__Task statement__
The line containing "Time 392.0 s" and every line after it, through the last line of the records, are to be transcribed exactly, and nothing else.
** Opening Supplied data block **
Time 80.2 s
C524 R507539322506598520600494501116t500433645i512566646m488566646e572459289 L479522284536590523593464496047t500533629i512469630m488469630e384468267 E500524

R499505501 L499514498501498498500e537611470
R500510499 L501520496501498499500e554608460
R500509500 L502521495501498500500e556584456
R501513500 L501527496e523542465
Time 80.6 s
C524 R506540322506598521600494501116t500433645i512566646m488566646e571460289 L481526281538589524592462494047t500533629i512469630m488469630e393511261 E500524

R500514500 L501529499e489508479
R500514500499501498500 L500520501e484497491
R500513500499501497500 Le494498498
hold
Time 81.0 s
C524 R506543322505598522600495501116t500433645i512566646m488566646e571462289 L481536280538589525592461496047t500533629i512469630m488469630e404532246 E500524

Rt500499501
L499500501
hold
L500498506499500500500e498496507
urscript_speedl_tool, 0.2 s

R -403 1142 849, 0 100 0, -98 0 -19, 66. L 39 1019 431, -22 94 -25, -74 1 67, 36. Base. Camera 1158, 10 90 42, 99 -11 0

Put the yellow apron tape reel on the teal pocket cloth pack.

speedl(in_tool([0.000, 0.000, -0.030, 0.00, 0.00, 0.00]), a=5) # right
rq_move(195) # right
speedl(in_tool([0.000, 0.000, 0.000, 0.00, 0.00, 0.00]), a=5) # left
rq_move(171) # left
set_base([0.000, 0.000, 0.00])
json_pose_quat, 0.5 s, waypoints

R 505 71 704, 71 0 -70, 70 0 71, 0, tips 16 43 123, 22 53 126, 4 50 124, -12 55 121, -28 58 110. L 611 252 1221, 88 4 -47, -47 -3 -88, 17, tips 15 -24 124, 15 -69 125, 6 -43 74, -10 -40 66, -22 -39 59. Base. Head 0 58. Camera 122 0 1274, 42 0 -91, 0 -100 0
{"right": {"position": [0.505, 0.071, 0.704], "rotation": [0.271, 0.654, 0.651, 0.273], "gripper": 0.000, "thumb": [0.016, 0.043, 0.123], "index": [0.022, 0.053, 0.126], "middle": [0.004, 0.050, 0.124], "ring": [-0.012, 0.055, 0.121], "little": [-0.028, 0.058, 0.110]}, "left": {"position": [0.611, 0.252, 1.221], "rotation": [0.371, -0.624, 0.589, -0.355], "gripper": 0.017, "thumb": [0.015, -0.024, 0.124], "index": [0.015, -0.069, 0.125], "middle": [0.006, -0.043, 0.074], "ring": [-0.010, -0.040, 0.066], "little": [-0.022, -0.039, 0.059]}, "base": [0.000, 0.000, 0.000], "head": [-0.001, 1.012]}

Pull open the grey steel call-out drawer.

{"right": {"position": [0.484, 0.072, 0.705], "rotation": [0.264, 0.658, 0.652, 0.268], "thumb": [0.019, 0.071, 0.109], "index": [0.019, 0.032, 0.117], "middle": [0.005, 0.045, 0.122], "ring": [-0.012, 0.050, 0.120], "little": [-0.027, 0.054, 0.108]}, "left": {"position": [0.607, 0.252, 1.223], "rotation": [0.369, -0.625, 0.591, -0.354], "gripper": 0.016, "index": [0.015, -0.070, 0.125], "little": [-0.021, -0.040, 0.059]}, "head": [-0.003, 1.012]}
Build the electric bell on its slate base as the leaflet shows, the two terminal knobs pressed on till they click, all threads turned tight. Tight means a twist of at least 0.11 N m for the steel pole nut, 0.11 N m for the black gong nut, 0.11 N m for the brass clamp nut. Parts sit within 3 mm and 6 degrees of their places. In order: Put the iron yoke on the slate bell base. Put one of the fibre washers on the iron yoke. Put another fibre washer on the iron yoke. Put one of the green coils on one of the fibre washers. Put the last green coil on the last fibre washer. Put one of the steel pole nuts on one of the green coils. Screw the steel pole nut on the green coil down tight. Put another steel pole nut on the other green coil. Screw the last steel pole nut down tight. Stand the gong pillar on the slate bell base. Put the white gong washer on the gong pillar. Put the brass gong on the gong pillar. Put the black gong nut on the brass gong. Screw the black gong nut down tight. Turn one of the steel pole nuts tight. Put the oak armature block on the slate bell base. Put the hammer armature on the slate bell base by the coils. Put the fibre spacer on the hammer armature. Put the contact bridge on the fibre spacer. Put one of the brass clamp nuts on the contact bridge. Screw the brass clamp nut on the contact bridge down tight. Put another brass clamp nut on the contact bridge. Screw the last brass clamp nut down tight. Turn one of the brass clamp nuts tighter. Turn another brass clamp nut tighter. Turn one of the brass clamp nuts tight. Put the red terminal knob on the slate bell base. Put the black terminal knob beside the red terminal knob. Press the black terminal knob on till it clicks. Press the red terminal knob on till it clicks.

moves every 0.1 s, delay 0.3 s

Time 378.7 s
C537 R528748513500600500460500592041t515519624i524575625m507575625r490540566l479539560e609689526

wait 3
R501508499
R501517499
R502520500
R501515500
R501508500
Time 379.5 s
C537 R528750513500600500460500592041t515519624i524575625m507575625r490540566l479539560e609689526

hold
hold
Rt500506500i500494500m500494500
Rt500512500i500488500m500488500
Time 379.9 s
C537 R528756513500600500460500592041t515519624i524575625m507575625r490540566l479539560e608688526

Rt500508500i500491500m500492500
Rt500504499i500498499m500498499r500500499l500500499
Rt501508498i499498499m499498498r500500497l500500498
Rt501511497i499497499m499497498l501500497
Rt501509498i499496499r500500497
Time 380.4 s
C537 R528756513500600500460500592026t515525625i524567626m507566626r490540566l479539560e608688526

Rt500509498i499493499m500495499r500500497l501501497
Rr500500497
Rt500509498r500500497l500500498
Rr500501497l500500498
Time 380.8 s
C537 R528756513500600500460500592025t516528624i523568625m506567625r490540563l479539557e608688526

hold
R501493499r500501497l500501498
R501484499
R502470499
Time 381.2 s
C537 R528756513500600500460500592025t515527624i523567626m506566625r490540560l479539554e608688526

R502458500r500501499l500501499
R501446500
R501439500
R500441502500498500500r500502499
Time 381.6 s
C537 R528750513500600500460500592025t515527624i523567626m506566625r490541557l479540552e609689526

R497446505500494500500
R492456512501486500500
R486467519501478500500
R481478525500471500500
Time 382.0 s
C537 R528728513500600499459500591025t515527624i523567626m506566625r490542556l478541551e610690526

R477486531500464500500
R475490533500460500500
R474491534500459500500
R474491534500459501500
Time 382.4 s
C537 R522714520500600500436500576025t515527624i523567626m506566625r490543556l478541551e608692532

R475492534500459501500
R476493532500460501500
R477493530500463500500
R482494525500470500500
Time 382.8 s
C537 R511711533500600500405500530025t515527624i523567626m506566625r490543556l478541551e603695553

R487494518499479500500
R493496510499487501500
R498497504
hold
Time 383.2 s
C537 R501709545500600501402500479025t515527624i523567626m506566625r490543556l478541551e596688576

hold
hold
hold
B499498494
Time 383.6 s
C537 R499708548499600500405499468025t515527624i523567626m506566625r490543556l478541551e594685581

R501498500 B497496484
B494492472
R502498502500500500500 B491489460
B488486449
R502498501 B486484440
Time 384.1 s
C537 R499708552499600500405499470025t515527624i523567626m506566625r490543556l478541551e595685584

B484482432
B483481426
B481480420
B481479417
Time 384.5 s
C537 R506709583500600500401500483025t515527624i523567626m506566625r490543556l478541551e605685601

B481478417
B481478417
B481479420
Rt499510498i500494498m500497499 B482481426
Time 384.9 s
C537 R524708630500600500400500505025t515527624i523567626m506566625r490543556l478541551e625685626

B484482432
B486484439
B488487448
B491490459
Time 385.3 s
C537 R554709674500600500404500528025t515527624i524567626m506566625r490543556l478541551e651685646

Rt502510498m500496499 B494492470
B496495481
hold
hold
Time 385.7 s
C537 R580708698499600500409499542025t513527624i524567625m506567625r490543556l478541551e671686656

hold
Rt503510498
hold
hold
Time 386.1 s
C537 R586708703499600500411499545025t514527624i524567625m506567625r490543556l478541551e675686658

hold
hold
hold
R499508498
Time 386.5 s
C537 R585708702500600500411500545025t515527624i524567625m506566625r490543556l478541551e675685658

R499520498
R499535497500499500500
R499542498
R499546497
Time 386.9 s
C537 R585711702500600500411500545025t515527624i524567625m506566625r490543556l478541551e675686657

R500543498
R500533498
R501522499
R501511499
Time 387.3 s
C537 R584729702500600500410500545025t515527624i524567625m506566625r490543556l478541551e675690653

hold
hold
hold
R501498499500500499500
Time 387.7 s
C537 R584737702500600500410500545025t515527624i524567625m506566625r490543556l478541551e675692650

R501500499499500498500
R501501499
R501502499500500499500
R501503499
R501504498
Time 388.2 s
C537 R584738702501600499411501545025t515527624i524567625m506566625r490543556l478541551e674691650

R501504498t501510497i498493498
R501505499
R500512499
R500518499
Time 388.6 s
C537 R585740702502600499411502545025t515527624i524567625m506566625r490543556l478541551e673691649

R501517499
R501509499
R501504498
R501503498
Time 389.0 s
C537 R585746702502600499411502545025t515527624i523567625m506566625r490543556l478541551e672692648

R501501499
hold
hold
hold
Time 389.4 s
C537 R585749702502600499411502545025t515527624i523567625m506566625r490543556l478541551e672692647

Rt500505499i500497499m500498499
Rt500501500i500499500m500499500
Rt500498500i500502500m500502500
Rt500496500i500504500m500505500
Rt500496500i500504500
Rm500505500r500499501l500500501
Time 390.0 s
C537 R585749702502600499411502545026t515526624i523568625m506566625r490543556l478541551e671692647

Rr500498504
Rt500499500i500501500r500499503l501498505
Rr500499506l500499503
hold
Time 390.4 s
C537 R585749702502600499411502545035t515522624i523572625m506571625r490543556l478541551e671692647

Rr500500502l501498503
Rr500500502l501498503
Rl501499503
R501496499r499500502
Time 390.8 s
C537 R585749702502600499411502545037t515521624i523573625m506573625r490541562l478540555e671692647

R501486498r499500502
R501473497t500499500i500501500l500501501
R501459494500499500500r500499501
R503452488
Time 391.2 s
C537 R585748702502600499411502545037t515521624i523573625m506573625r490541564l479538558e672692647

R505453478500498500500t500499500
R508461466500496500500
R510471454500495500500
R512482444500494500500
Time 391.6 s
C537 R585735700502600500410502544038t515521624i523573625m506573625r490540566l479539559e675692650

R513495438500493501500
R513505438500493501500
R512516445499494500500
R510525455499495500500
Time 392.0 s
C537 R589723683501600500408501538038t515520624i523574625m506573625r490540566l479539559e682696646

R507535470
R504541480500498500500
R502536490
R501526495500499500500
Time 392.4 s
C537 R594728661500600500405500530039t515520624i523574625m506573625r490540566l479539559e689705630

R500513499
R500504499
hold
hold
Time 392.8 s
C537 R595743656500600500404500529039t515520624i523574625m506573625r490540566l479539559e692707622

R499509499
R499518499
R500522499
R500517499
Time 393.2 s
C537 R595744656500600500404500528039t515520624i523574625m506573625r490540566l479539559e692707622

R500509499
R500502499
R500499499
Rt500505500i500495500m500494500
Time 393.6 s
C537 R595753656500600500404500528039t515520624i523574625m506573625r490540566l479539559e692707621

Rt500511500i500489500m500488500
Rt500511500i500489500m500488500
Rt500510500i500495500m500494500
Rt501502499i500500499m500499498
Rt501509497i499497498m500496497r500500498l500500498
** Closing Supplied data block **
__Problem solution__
Time 392.0 s
C537 R589723683501600500408501538038t515520624i523574625m506573625r490540566l479539559e682696646

R507535470
R504541480500498500500
R502536490
R501526495500499500500
Time 392.4 s
C537 R594728661500600500405500530039t515520624i523574625m506573625r490540566l479539559e689705630

R500513499
R500504499
hold
hold
Time 392.8 s
C537 R595743656500600500404500529039t515520624i523574625m506573625r490540566l479539559e692707622

R499509499
R499518499
R500522499
R500517499
Time 393.2 s
C537 R595744656500600500404500528039t515520624i523574625m506573625r490540566l479539559e692707622

R500509499
R500502499
R500499499
Rt500505500i500495500m500494500
Time 393.6 s
C537 R595753656500600500404500528039t515520624i523574625m506573625r490540566l479539559e692707621

Rt500511500i500489500m500488500
Rt500511500i500489500m500488500
Rt500510500i500495500m500494500
Rt501502499i500500499m500499498
Rt501509497i499497498m500496497r500500498l500500498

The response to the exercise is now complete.